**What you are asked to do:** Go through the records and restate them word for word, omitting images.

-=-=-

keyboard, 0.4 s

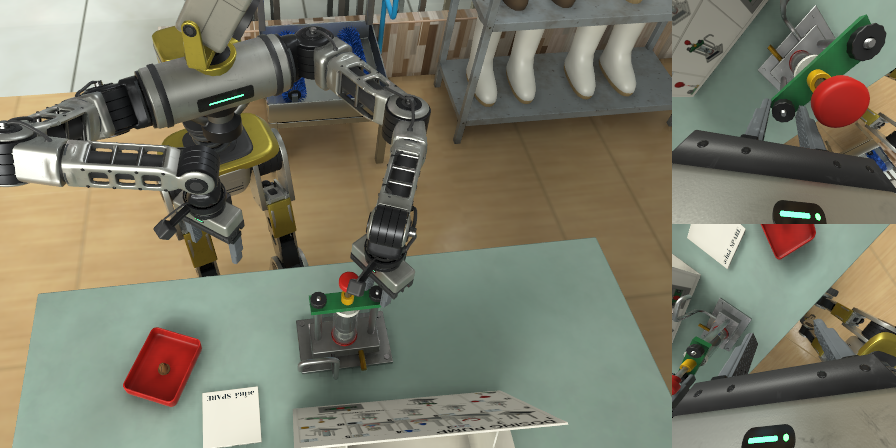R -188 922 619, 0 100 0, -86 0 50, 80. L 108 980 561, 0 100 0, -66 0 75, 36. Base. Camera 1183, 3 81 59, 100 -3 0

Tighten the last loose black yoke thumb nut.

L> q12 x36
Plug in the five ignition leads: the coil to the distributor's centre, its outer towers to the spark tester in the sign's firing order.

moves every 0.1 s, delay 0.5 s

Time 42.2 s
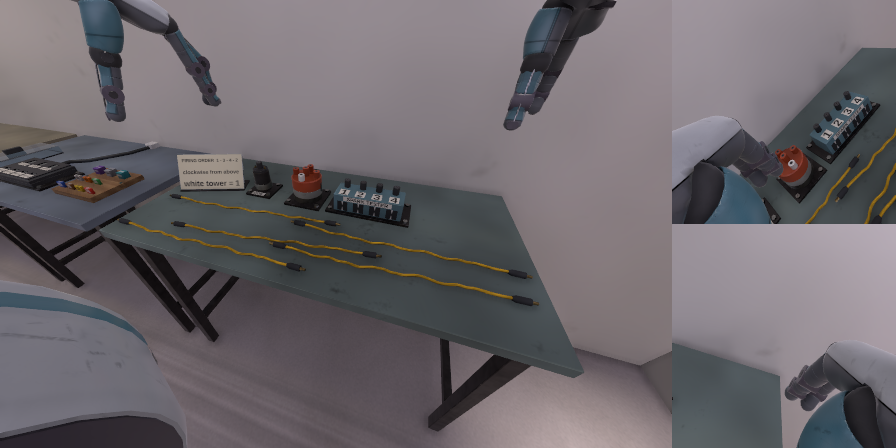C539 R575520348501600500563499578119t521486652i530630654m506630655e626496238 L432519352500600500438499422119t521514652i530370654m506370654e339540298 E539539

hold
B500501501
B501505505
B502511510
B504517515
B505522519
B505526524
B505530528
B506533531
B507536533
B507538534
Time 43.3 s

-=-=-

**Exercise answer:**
keyboard, 0.4 s

R -188 922 619, 0 100 0, -86 0 50, 80. L 108 980 561, 0 100 0, -66 0 75, 36. Base. Camera 1183, 3 81 59, 100 -3 0

Tighten the last loose black yoke thumb nut.

L> q12 x36
Plug in the five ignition leads: the coil to the distributor's centre, its outer towers to the spark tester in the sign's firing order.

moves every 0.1 s, delay 0.5 s

Time 42.2 s
C539 R575520348501600500563499578119t521486652i530630654m506630655e626496238 L432519352500600500438499422119t521514652i530370654m506370654e339540298 E539539

hold
B500501501
B501505505
B502511510
B504517515
B505522519
B505526524
B505530528
B506533531
B507536533
B507538534
Time 43.3 s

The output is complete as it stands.